Jackie’s family felt moved to act after seeing very few clinical trials open to Australian patients.

“We were alarmed by the void of research being funded and undertaken in this field, despite the aspirations of brilliant Australian amyloidosis researchers and clinicians,” said Jackie.

“By supporting this international clinical trial, my family hopes to see more effective treatment options available for people living with amyloidosis. We also hope it inspires other families to support blood cancer research that will save and improve lives.”

Dr Diamond said MM24 is the first trial to bring together the expertise of the ALLG and the IFM.

“And it’s the first time AL amyloidosis patients who are relapsed or refractory will have access to a combination of pomalidomide and isatuximab; a treatment protocol not currently available to these patients in Australia.”

When the MM24 PISA amyloidosis trial opens

Dr Gibbs said the ALLG “was working round the clock to get this up and running as soon as we possibly can” and the hope is that the trial will open in late November or early December.

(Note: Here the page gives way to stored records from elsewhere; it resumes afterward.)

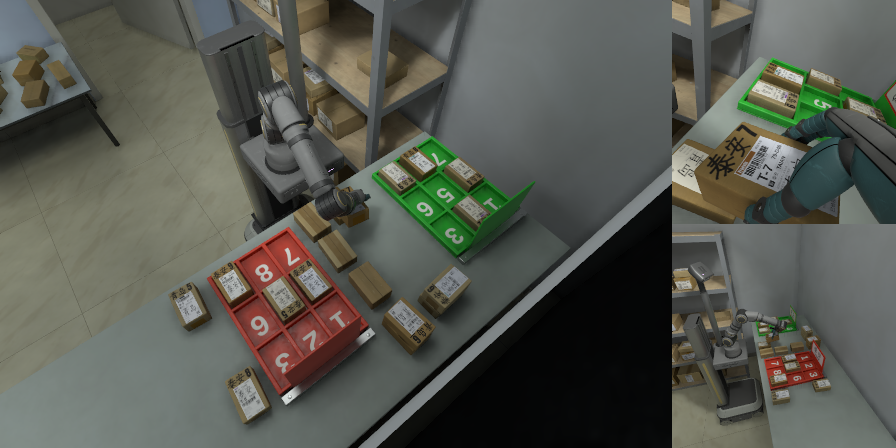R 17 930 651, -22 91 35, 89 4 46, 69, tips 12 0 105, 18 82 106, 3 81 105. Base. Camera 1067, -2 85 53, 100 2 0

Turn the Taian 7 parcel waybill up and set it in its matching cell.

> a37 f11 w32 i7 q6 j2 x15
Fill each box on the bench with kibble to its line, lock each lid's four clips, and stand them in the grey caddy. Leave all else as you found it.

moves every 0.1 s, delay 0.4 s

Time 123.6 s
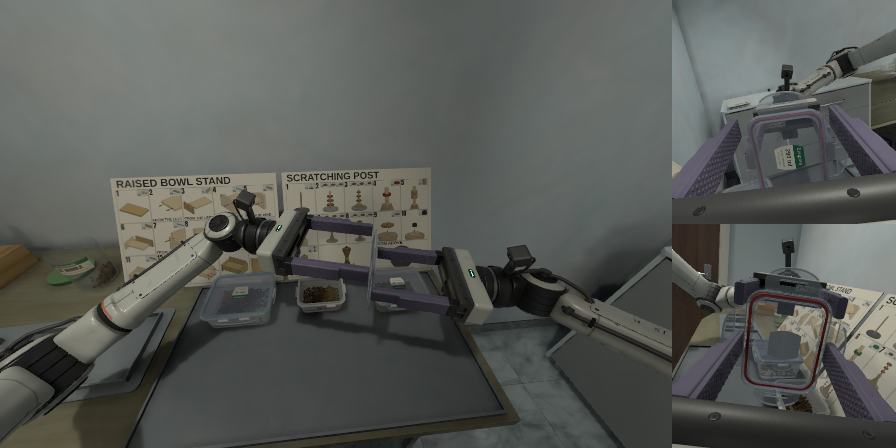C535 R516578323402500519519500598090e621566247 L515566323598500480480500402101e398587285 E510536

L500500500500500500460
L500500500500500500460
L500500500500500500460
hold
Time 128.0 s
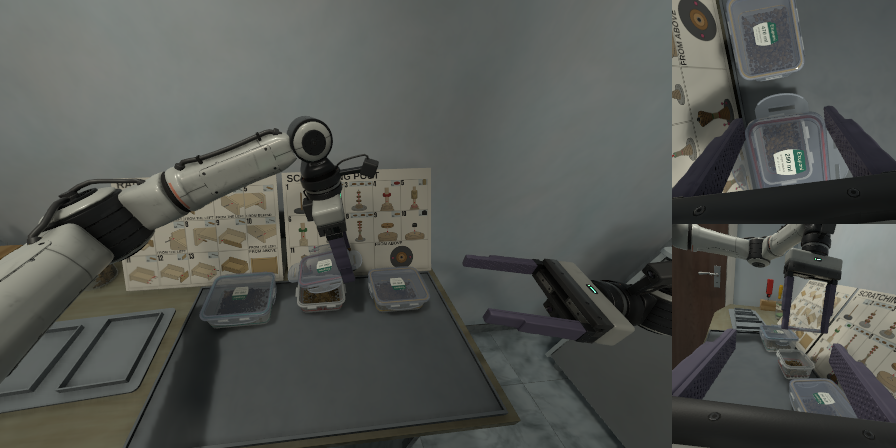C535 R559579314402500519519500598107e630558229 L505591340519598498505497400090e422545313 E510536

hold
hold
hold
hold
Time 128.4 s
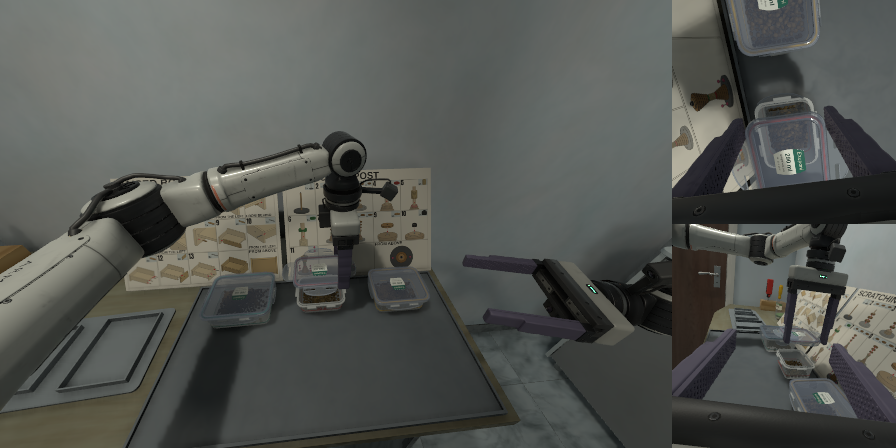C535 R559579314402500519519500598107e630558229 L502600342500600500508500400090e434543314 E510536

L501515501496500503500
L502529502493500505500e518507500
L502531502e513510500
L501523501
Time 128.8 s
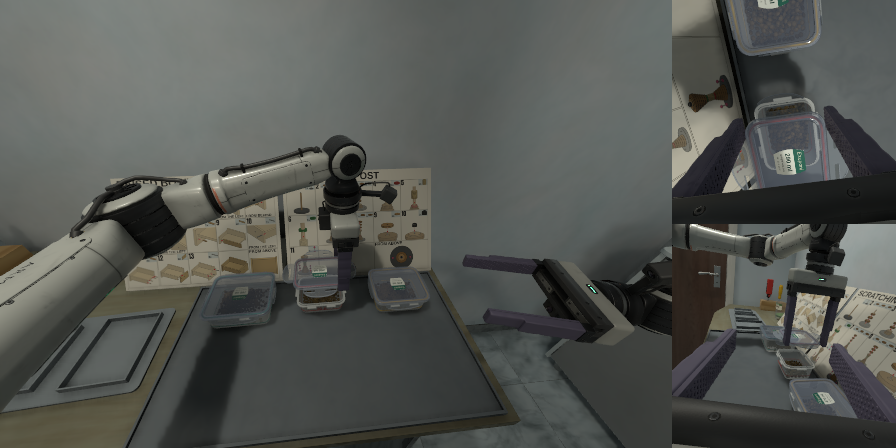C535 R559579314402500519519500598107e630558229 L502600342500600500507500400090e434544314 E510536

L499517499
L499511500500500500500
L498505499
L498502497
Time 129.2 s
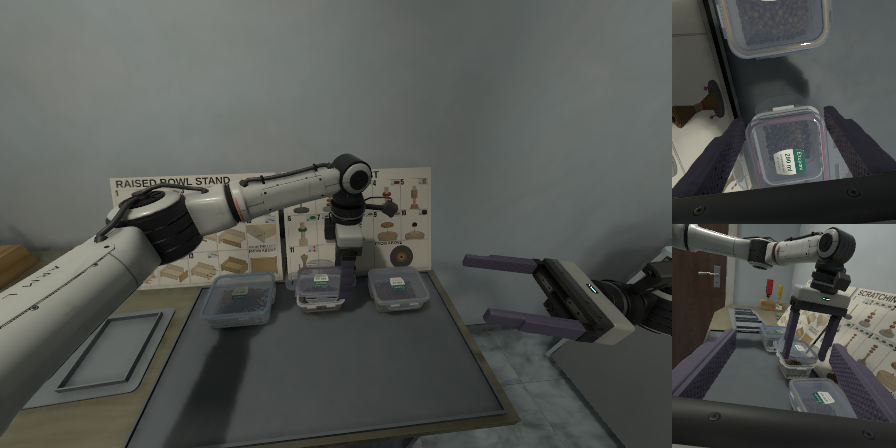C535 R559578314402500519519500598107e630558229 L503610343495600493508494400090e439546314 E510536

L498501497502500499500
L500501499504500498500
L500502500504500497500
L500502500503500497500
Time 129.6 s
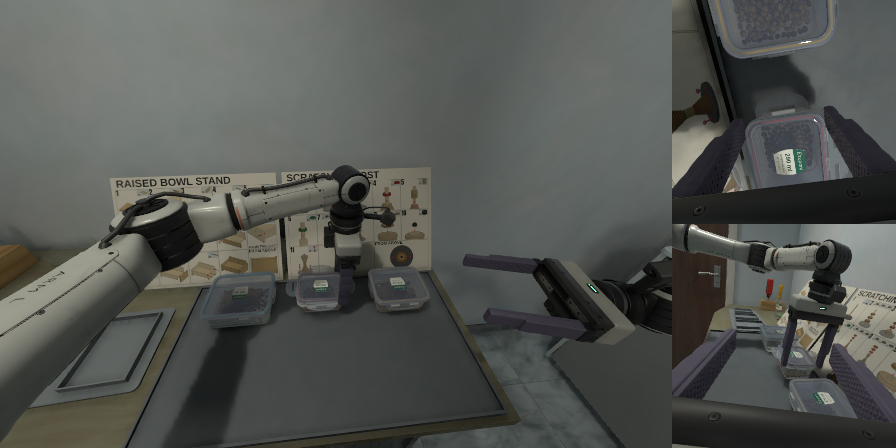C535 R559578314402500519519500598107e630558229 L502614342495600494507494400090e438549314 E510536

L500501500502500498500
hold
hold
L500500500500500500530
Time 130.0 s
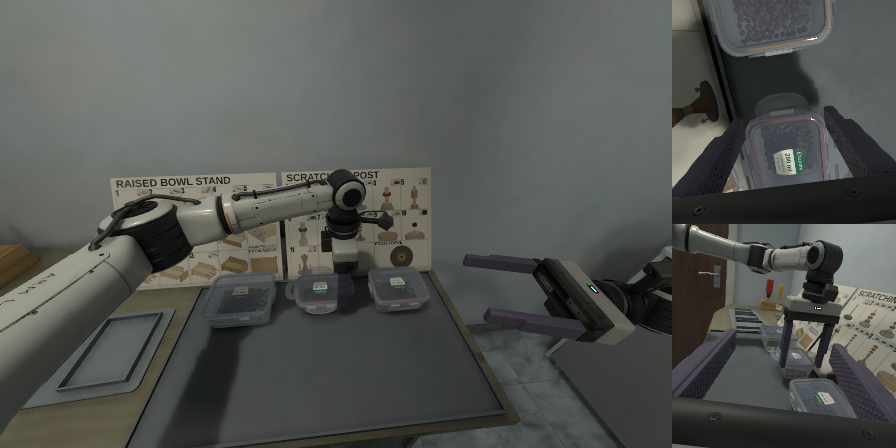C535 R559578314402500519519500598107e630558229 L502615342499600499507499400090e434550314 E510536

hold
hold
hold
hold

“We’re desperately trying to make sure that it is open in time to get our first patient on board before Christmas,” he said.

To find out more about the ALLG MM24 PISA trial, regardless of where in Australia you live, contact Dr Simon Gibbs by email: [email protected]

About AL amyloidosis

AL amyloidosis is a rare disease which is often missed or misdiagnosed. It is currently not captured in the national registries, so there is no robust national data on incidence or mortality. Data extrapolated from a Queensland study by the Australian Amyloidosis Network estimates that more than 300 people are diagnosed with AL amyloidosis each year in Australia. More than half of them are diagnosed in their 70s and the median overall survival for AL amyloidosis is 2.5 years, with a 5-year survival rate of 30%.